RADAR BOGOR—Mahkamah Konstitusi (MK) memutuskan bahwa pemilu nasional dipisah dengan pemilu daerah atau lokal.
Mahkamah Konstitusi menyatakan bahwa Pilkada dan dewan legislatif daerah harus dilakukan 2 tahun atau paling lama 2 tahun 6 bulan setelah pemilihan anggota DPR, DPD, dan presiden dan wakil presiden.
Berdasarkan sidang putusan nomor 135/PUU-XXII/2024 terkait uji materiil UU Nomor 7 Tahun 2017 tentang Pemilu, menjadi dasar keputusan Mahkamah Konstitusi memisahkan pemilu nasional dengan pemilu daerah.
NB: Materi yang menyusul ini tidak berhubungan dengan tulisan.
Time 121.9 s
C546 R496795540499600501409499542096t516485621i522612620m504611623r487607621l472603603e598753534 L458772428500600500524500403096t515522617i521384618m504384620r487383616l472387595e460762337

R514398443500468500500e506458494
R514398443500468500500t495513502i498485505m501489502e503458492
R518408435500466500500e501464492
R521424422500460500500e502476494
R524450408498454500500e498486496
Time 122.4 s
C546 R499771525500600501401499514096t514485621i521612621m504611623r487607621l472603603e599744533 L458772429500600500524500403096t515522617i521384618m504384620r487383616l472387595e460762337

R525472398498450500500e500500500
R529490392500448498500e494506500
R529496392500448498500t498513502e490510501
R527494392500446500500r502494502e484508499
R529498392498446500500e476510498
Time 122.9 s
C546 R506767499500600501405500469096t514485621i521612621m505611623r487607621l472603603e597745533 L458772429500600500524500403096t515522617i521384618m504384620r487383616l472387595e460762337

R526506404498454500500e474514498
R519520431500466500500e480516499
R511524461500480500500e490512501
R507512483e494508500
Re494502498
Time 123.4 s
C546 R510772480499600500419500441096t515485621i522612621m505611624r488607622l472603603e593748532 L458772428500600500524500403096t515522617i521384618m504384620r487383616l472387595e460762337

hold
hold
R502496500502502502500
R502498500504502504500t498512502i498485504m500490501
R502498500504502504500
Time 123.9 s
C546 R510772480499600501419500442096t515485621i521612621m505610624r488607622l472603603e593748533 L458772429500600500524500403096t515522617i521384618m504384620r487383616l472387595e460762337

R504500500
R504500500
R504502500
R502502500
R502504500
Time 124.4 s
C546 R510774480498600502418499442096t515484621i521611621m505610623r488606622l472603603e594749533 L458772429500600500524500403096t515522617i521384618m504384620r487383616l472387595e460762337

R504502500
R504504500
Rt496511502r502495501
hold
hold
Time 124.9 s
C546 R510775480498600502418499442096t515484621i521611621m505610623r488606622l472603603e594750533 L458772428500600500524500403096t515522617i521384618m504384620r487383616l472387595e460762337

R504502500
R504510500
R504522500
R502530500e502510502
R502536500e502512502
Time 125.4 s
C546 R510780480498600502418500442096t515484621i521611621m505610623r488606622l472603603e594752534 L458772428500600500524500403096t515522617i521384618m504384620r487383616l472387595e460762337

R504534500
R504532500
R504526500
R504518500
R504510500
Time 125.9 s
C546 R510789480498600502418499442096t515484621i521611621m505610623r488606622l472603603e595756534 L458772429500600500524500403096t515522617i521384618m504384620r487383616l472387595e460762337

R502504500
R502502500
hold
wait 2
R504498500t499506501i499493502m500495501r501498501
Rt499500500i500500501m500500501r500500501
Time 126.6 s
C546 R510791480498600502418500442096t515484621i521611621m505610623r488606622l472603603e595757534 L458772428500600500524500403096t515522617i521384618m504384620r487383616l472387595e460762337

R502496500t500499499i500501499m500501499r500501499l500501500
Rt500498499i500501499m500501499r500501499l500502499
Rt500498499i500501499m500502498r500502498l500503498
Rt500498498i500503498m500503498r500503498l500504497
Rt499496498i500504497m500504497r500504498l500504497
Selain itu, Undang-Undang Nomor 8 Tahun 2015 tentang Perubahan Atas Undang-Undang Nomor 1 Tahun 2015 tentang Penetapan Peraturan Pemerintah Pengganti Undang-Undang Nomor 1 Tahun 2014 tentang Pemilihan Gubernur, Bupati, dan Wali Kota Menjadi Undang-Undang.
Menurut amar putusan yang dibacakan Ketua MK Suhartoyo pada Kamis 26 Juni 2025, pemilihan untuk anggota DPRD Provinsi, DPRD Kabupaten/Kota, Gubernur/Wakil Gubernur, Bupati/Wakil Bupati, dan Walikota/Wakil Walikota harus dilakukan dalam waktu minimal 2 tahun atau paling lama 2 tahun 6 bulan sejak pelantikan anggota DPR, DPD atau Presiden/Wakil Presiden.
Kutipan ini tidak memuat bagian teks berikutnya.